Book
In All Likelihood: Statistical Modelling and Inference Using Likelihood
by Yudi Pawitan
📖 Overview
In All Likelihood presents statistical modeling through the lens of likelihood methods, covering both theoretical foundations and practical applications. The text progresses from basic concepts to advanced topics in likelihood-based inference.
The book includes examples from medicine, genetics, and other fields to demonstrate real-world applications of likelihood methods. Technical material is balanced with intuitive explanations and geometric interpretations to build understanding.
Statistical computing receives attention throughout, with implementations shown in R and other software packages. Practice exercises and problems follow each chapter to reinforce concepts.

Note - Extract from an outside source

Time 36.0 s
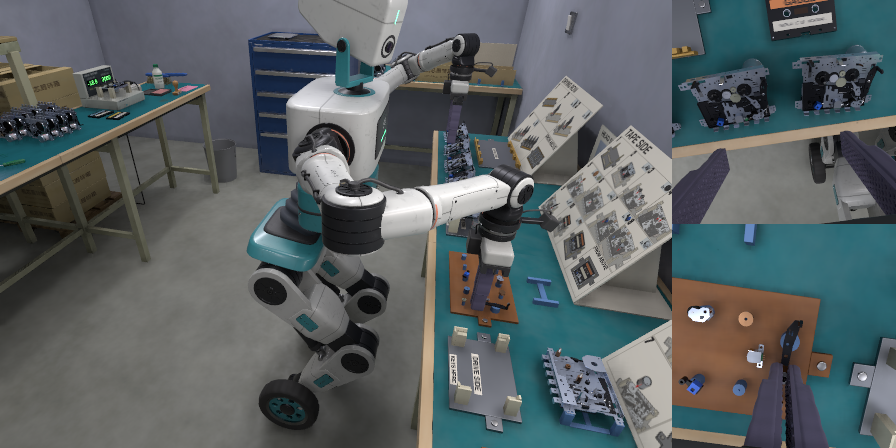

This work connects classical and modern approaches to statistical inference, emphasizing likelihood as a unifying framework for data analysis and modeling. The text serves as both an introduction for students and a reference for practitioners working in statistics and data science.
👀 Reviews
Readers describe this as a mathematically rigorous text that requires strong prerequisites in statistics and calculus. On statistics forums and academic reviews, students and researchers note it provides deep theoretical treatment of likelihood methods.
Likes:
- Clear explanations of complex concepts
- Thorough coverage of likelihood theory fundamentals
- Useful worked examples throughout
- Strong focus on practical applications
Dislikes:
- Dense mathematical notation makes it challenging for beginners
- Some topics like GLMs could be covered in more depth
- Limited coverage of computational methods
- Few exercises with solutions
Ratings:
Goodreads: 4.11/5 (9 ratings)
Amazon: 4.3/5 (6 ratings)
A graduate student on CrossValidated noted: "The book excels at building intuition but requires significant mathematical maturity." A researcher review on Amazon stated: "Not for introductory students, but excellent for those ready to dive deep into likelihood theory."
📚 Similar books
Statistical Inference by George Casella, Roger L. Berger
This text presents statistical theory through likelihood methods and covers similar theoretical ground while providing mathematical rigor and detailed derivations.

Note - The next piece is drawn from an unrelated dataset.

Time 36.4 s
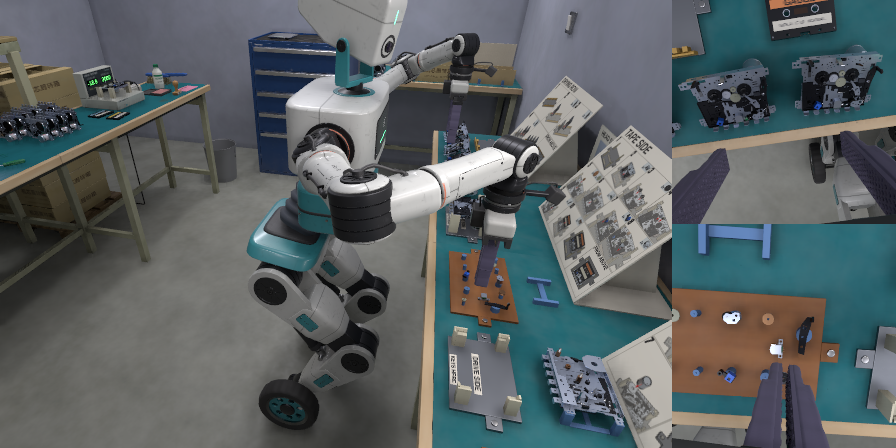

Theory of Point Estimation by Erich L. Lehmann, George Casella The book delves into estimation theory with emphasis on likelihood methods and presents theoretical foundations that complement Pawitan's practical approach.
Statistical Models: Theory and Practice by David Freedman This work bridges theoretical concepts with real-world applications using likelihood-based methods and statistical modeling techniques.

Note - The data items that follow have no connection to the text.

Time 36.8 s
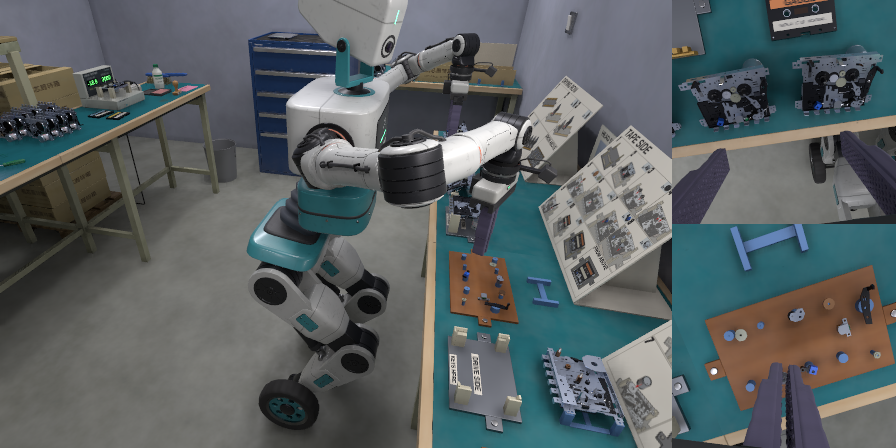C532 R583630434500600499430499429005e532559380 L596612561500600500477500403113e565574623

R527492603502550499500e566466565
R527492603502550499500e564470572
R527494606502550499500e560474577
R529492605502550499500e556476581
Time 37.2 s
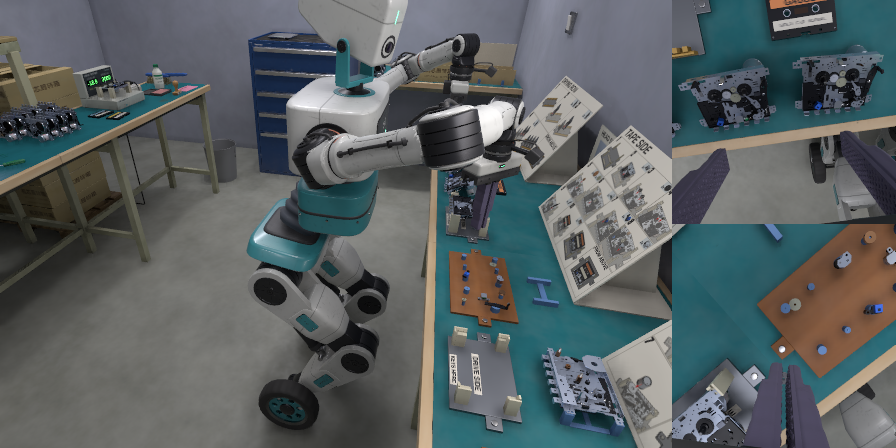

Theoretical Statistics by D.R. Cox, D.V. Hinkley The text explores likelihood theory and statistical inference from first principles while maintaining mathematical precision and depth.
All of Statistics: A Concise Course in Statistical Inference by Larry Wasserman This book provides a comprehensive treatment of modern statistical inference with focus on likelihood methods and probabilistic foundations.
Theory of Point Estimation by Erich L. Lehmann, George Casella The book delves into estimation theory with emphasis on likelihood methods and presents theoretical foundations that complement Pawitan's practical approach.
Statistical Models: Theory and Practice by David Freedman This work bridges theoretical concepts with real-world applications using likelihood-based methods and statistical modeling techniques.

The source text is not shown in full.